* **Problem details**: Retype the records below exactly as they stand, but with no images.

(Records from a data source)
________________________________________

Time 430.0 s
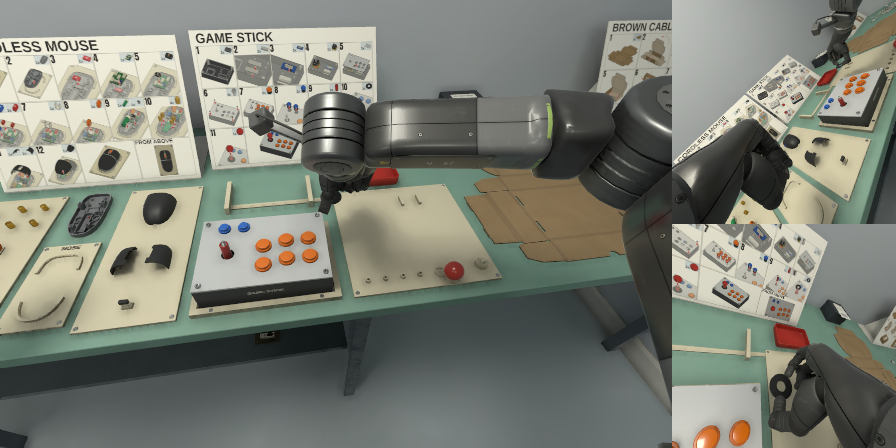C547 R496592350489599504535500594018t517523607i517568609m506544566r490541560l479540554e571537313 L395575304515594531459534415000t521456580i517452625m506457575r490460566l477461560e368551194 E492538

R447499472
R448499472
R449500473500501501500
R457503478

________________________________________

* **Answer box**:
Time 430.0 s
C547 R496592350489599504535500594018t517523607i517568609m506544566r490541560l479540554e571537313 L395575304515594531459534415000t521456580i517452625m506457575r490460566l477461560e368551194 E492538

R447499472
R448499472
R449500473500501501500
R457503478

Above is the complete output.